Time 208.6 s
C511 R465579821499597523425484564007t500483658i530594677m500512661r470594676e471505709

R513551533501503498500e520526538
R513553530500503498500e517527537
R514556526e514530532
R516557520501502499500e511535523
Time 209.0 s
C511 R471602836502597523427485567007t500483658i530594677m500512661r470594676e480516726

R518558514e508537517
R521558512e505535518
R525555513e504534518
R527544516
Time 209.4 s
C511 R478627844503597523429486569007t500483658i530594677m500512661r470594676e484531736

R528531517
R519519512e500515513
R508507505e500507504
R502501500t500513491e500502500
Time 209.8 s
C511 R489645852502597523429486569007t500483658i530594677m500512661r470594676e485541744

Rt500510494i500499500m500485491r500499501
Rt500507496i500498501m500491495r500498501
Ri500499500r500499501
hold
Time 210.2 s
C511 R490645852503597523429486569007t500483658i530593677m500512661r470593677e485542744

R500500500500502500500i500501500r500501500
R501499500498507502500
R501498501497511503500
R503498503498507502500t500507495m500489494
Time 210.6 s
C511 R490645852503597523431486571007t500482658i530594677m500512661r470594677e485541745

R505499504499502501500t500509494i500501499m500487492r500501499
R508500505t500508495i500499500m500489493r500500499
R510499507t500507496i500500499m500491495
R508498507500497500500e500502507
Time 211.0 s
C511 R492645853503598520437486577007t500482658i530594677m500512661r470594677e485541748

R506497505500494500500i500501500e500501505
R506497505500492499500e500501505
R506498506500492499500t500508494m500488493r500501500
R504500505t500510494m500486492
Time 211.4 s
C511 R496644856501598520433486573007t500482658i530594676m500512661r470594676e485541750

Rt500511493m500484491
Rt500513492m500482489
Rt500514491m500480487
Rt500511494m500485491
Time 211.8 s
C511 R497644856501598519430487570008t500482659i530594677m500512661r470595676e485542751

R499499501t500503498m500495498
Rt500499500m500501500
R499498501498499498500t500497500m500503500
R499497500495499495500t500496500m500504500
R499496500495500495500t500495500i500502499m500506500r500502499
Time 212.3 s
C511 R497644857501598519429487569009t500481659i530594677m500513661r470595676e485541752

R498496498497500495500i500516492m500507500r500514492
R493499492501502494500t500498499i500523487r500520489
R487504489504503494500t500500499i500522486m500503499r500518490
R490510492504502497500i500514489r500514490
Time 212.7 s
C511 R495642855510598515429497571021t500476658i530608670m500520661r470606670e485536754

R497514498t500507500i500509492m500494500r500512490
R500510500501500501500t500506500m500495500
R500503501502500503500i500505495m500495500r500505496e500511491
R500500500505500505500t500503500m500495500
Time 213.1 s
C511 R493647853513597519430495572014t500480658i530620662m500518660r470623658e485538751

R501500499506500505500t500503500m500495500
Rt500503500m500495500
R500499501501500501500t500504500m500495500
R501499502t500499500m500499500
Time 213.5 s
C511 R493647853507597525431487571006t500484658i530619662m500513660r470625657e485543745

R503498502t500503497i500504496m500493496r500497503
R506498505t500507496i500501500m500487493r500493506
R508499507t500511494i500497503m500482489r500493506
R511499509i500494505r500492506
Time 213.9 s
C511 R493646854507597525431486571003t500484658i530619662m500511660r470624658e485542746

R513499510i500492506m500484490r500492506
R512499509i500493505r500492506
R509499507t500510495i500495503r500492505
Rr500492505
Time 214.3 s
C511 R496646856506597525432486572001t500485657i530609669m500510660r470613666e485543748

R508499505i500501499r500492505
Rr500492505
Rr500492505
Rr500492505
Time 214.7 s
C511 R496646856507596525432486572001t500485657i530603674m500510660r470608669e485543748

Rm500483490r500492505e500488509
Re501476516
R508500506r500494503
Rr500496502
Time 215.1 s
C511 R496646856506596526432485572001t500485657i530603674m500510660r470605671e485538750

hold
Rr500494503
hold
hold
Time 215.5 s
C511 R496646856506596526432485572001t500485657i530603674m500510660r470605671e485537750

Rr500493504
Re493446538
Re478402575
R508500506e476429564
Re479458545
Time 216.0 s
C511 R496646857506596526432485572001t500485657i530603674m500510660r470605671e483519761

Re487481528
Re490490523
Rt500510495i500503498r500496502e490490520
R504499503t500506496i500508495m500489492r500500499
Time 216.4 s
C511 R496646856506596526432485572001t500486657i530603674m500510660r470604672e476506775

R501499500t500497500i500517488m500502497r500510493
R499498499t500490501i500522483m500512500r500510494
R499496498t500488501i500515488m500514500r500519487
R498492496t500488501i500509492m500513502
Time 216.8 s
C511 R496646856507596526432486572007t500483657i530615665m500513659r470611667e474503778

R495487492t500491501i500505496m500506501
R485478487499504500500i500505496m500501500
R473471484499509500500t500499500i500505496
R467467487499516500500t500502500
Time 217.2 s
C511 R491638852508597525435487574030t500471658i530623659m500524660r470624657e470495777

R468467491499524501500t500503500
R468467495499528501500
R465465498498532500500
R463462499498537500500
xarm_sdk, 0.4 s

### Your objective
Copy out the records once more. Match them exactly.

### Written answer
Time 208.6 s
C511 R465579821499597523425484564007t500483658i530594677m500512661r470594676e471505709

R513551533501503498500e520526538
R513553530500503498500e517527537
R514556526e514530532
R516557520501502499500e511535523
Time 209.0 s
C511 R471602836502597523427485567007t500483658i530594677m500512661r470594676e480516726

R518558514e508537517
R521558512e505535518
R525555513e504534518
R527544516
Time 209.4 s
C511 R478627844503597523429486569007t500483658i530594677m500512661r470594676e484531736

R528531517
R519519512e500515513
R508507505e500507504
R502501500t500513491e500502500
Time 209.8 s
C511 R489645852502597523429486569007t500483658i530594677m500512661r470594676e485541744

Rt500510494i500499500m500485491r500499501
Rt500507496i500498501m500491495r500498501
Ri500499500r500499501
hold
Time 210.2 s
C511 R490645852503597523429486569007t500483658i530593677m500512661r470593677e485542744

R500500500500502500500i500501500r500501500
R501499500498507502500
R501498501497511503500
R503498503498507502500t500507495m500489494
Time 210.6 s
C511 R490645852503597523431486571007t500482658i530594677m500512661r470594677e485541745

R505499504499502501500t500509494i500501499m500487492r500501499
R508500505t500508495i500499500m500489493r500500499
R510499507t500507496i500500499m500491495
R508498507500497500500e500502507
Time 211.0 s
C511 R492645853503598520437486577007t500482658i530594677m500512661r470594677e485541748

R506497505500494500500i500501500e500501505
R506497505500492499500e500501505
R506498506500492499500t500508494m500488493r500501500
R504500505t500510494m500486492
Time 211.4 s
C511 R496644856501598520433486573007t500482658i530594676m500512661r470594676e485541750

Rt500511493m500484491
Rt500513492m500482489
Rt500514491m500480487
Rt500511494m500485491
Time 211.8 s
C511 R497644856501598519430487570008t500482659i530594677m500512661r470595676e485542751

R499499501t500503498m500495498
Rt500499500m500501500
R499498501498499498500t500497500m500503500
R499497500495499495500t500496500m500504500
R499496500495500495500t500495500i500502499m500506500r500502499
Time 212.3 s
C511 R497644857501598519429487569009t500481659i530594677m500513661r470595676e485541752

R498496498497500495500i500516492m500507500r500514492
R493499492501502494500t500498499i500523487r500520489
R487504489504503494500t500500499i500522486m500503499r500518490
R490510492504502497500i500514489r500514490
Time 212.7 s
C511 R495642855510598515429497571021t500476658i530608670m500520661r470606670e485536754

R497514498t500507500i500509492m500494500r500512490
R500510500501500501500t500506500m500495500
R500503501502500503500i500505495m500495500r500505496e500511491
R500500500505500505500t500503500m500495500
Time 213.1 s
C511 R493647853513597519430495572014t500480658i530620662m500518660r470623658e485538751

R501500499506500505500t500503500m500495500
Rt500503500m500495500
R500499501501500501500t500504500m500495500
R501499502t500499500m500499500
Time 213.5 s
C511 R493647853507597525431487571006t500484658i530619662m500513660r470625657e485543745

R503498502t500503497i500504496m500493496r500497503
R506498505t500507496i500501500m500487493r500493506
R508499507t500511494i500497503m500482489r500493506
R511499509i500494505r500492506
Time 213.9 s
C511 R493646854507597525431486571003t500484658i530619662m500511660r470624658e485542746

R513499510i500492506m500484490r500492506
R512499509i500493505r500492506
R509499507t500510495i500495503r500492505
Rr500492505
Time 214.3 s
C511 R496646856506597525432486572001t500485657i530609669m500510660r470613666e485543748

R508499505i500501499r500492505
Rr500492505
Rr500492505
Rr500492505
Time 214.7 s
C511 R496646856507596525432486572001t500485657i530603674m500510660r470608669e485543748

Rm500483490r500492505e500488509
Re501476516
R508500506r500494503
Rr500496502
Time 215.1 s
C511 R496646856506596526432485572001t500485657i530603674m500510660r470605671e485538750

hold
Rr500494503
hold
hold
Time 215.5 s
C511 R496646856506596526432485572001t500485657i530603674m500510660r470605671e485537750

Rr500493504
Re493446538
Re478402575
R508500506e476429564
Re479458545
Time 216.0 s
C511 R496646857506596526432485572001t500485657i530603674m500510660r470605671e483519761

Re487481528
Re490490523
Rt500510495i500503498r500496502e490490520
R504499503t500506496i500508495m500489492r500500499
Time 216.4 s
C511 R496646856506596526432485572001t500486657i530603674m500510660r470604672e476506775

R501499500t500497500i500517488m500502497r500510493
R499498499t500490501i500522483m500512500r500510494
R499496498t500488501i500515488m500514500r500519487
R498492496t500488501i500509492m500513502
Time 216.8 s
C511 R496646856507596526432486572007t500483657i530615665m500513659r470611667e474503778

R495487492t500491501i500505496m500506501
R485478487499504500500i500505496m500501500
R473471484499509500500t500499500i500505496
R467467487499516500500t500502500
Time 217.2 s
C511 R491638852508597525435487574030t500471658i530623659m500524660r470624657e470495777

R468467491499524501500t500503500
R468467495499528501500
R465465498498532500500
R463462499498537500500
xarm_sdk, 0.4 s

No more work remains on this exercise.